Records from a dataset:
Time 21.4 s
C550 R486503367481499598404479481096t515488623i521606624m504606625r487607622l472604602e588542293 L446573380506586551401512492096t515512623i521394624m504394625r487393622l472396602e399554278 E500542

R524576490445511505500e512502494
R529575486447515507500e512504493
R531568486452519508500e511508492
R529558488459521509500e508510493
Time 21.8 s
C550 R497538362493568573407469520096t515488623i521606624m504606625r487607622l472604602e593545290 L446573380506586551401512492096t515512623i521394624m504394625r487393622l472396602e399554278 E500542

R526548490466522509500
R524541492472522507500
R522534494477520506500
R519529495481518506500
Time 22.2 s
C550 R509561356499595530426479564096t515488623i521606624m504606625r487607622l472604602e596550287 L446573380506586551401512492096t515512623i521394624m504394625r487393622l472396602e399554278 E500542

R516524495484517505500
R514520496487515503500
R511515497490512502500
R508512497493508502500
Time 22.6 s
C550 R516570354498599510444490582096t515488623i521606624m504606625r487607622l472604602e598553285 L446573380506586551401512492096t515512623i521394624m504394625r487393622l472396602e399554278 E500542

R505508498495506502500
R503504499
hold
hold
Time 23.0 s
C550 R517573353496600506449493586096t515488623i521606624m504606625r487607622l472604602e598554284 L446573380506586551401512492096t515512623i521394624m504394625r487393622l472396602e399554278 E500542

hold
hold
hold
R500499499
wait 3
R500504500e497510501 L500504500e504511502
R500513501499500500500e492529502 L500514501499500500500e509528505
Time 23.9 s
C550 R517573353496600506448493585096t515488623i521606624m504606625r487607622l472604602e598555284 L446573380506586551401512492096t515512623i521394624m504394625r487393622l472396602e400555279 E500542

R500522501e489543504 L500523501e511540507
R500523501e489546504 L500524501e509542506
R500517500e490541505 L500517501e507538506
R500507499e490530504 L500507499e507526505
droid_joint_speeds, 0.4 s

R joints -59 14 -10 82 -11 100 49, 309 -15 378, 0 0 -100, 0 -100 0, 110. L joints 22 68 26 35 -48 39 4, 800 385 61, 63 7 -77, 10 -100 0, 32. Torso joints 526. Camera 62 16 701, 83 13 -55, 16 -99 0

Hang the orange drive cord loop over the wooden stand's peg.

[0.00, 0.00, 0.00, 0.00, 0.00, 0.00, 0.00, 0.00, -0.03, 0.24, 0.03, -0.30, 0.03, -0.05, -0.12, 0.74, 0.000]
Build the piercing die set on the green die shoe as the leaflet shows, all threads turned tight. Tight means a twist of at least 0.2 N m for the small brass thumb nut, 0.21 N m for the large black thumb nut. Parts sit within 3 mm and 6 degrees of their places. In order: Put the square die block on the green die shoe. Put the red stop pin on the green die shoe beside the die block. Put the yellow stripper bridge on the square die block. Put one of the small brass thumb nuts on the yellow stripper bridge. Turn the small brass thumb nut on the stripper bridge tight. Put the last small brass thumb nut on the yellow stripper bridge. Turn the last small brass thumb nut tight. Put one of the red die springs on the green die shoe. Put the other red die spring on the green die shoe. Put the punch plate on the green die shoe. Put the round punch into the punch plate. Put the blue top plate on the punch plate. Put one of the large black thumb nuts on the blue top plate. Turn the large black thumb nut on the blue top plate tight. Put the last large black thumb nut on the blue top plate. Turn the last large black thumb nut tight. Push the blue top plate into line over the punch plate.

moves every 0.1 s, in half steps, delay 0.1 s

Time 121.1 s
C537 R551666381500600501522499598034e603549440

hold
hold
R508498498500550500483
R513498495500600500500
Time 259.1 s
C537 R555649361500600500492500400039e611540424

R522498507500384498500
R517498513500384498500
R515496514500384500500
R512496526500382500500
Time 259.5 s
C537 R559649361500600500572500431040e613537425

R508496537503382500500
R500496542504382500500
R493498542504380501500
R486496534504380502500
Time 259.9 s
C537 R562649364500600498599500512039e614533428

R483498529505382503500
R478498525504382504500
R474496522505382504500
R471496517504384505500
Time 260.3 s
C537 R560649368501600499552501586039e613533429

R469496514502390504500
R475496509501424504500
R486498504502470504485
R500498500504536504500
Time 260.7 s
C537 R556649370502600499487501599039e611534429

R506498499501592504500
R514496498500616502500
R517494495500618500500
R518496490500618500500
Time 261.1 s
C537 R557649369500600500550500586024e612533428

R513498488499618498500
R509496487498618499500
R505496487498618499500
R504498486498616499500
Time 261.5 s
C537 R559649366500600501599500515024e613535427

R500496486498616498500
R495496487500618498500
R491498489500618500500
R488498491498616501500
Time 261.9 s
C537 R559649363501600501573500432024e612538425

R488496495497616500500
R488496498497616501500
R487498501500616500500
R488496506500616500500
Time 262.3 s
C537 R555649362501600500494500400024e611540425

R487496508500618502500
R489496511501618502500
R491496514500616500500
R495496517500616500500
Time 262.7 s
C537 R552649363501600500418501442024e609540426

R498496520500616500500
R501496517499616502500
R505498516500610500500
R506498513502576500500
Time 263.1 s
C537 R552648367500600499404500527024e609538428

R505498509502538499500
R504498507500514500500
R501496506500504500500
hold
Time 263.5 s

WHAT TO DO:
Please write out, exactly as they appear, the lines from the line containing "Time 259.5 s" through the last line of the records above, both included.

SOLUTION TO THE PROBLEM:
Time 259.5 s
C537 R559649361500600500572500431040e613537425

R508496537503382500500
R500496542504382500500
R493498542504380501500
R486496534504380502500
Time 259.9 s
C537 R562649364500600498599500512039e614533428

R483498529505382503500
R478498525504382504500
R474496522505382504500
R471496517504384505500
Time 260.3 s
C537 R560649368501600499552501586039e613533429

R469496514502390504500
R475496509501424504500
R486498504502470504485
R500498500504536504500
Time 260.7 s
C537 R556649370502600499487501599039e611534429

R506498499501592504500
R514496498500616502500
R517494495500618500500
R518496490500618500500
Time 261.1 s
C537 R557649369500600500550500586024e612533428

R513498488499618498500
R509496487498618499500
R505496487498618499500
R504498486498616499500
Time 261.5 s
C537 R559649366500600501599500515024e613535427

R500496486498616498500
R495496487500618498500
R491498489500618500500
R488498491498616501500
Time 261.9 s
C537 R559649363501600501573500432024e612538425

R488496495497616500500
R488496498497616501500
R487498501500616500500
R488496506500616500500
Time 262.3 s
C537 R555649362501600500494500400024e611540425

R487496508500618502500
R489496511501618502500
R491496514500616500500
R495496517500616500500
Time 262.7 s
C537 R552649363501600500418501442024e609540426

R498496520500616500500
R501496517499616502500
R505498516500610500500
R506498513502576500500
Time 263.1 s
C537 R552648367500600499404500527024e609538428

R505498509502538499500
R504498507500514500500
R501496506500504500500
hold
Time 263.5 s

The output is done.